Il piano di revisione è più dettagliato della strategia generale di revisione, in quanto include la natura, la tempistica e l’estensione delle procedure di revisione che devono essere svolte dai membri del team di revisione. La pianificazione di tali procedure avviene nel corso della revisione man mano che il piano relativo all’incarico viene elaborato. 

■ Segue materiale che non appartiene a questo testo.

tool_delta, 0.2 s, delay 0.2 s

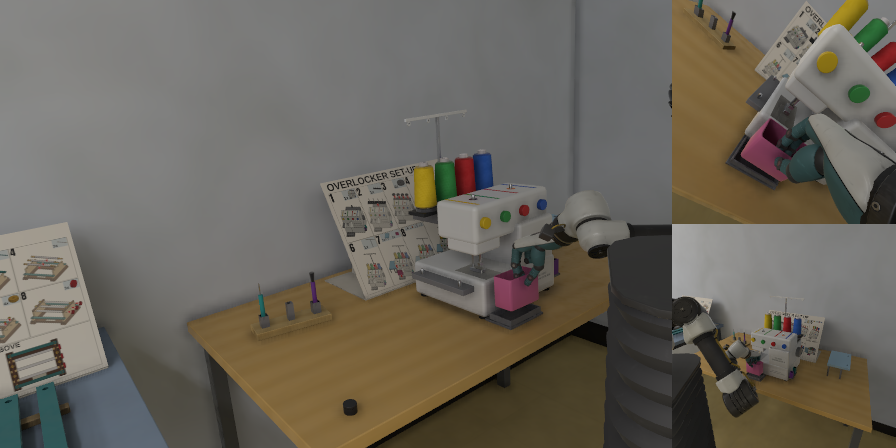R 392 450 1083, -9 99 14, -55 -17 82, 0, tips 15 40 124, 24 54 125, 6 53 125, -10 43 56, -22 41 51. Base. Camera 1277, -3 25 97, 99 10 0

Ad esempio, la pianificazione delle procedure di valutazione del rischio avviene nelle fasi iniziali del processo di revisione. Tuttavia, la pianificazione della natura, della tempistica e dell’estensione di specifiche procedure di revisione conseguenti dipende dal risultato di tali procedure di valutazione del rischio. Inoltre, il revisore può iniziare a svolgere le procedure di revisione conseguenti per alcune classi di operazioni, saldi contabili e informative prima di pianificare tutte le restanti. 

La strategia generale di revisione
Il processo di definizione della strategia generale di revisione aiuta il revisore a determinare, subordinatamente al completamento delle procedure di valutazione del rischio, aspetti quali: 

  • le risorse da impiegare in specifiche aree di revisione, tra cui l’utilizzo di membri del team con appropriata esperienza per aree ad alto rischio o il coinvolgimento di esperti per materie complesse;
  • la quantità di risorse da attribuire a specifiche aree di revisione, come il numero di membri del team assegnati all’osservazione delle conte fisiche delle rimanenze presso i magazzini significativi, l’estensione del riesame del lavoro svolto da altri revisori in caso di revisione di gruppi, o il budget di revisione espresso in ore da assegnare alle aree ad alto rischio;
  • quando impiegare tali risorse, se durante una fase di interim ovvero a date prossime a quelle di chiusura;
  • come gestire, dirigere e supervisionare tali risorse, con riferimento alla tempistica delle riunioni di organizzazione e di consuntivazione con il team di revisione, alle modalità di svolgimento delle attività di riesame da parte del responsabile dell’incarico e del manager (per esempio presso l’impresa o in un’altra sede) e all’opportunità di eseguire il riesame della qualità dell’incarico.

Modifica delle decisioni prese in sede di pianificazione durante lo svolgimento della revisione
A causa di eventi inattesi, o di cambiamenti nelle condizioni, o di elementi probativi acquisiti dai risultati delle procedure di revisione, l’incaricato può avere la necessità di modificare la strategia generale o il piano di revisione e, quindi, la natura, la tempistica e l’estensione delle procedure pianificate, sulla base della riconsiderazione dei rischi identificati e valutati. Ciò si può verificare nel caso in cui il revisore venga a conoscenza di informazioni che divergono significativamente da quelle disponibili all’epoca della pianificazione delle procedure di revisione. Ad esempio, gli elementi probativi acquisiti svolgendo le procedure di validità possono contraddire quelli acquisiti attraverso le procedure di conformità. 

In definitiva, tale flessibilità è consentita proprio in ragione dell’ormai parere condiviso, secondo il quale l’attività di revisione si configura come un processo il cui scopo è quello di condurre il soggetto incaricato a formulare una valutazione avente a oggetto la conformità del bilancio rispetto al quadro normativo sull’informativa finanziaria applicabile.